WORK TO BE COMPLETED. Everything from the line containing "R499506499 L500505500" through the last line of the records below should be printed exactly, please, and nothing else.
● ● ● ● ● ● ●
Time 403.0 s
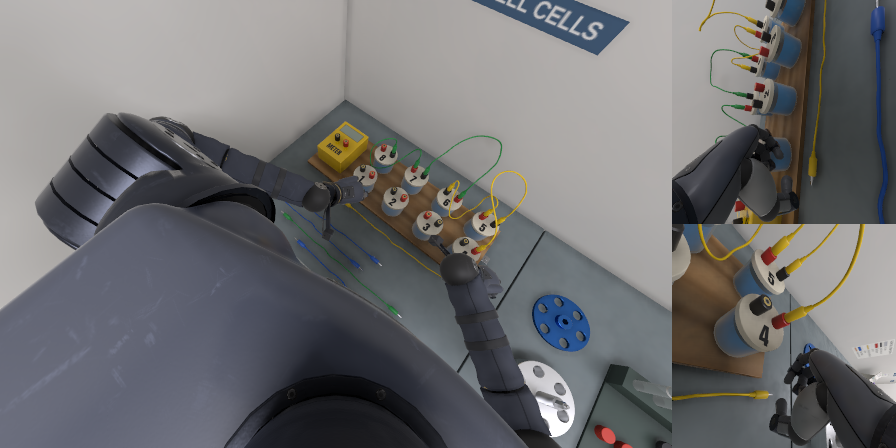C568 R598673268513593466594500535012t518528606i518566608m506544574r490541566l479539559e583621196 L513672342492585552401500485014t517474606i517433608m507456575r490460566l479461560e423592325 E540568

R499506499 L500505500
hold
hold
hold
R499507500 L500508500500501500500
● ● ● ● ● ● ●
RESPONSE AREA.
R499506499 L500505500
hold
hold
hold
R499507500 L500508500500501500500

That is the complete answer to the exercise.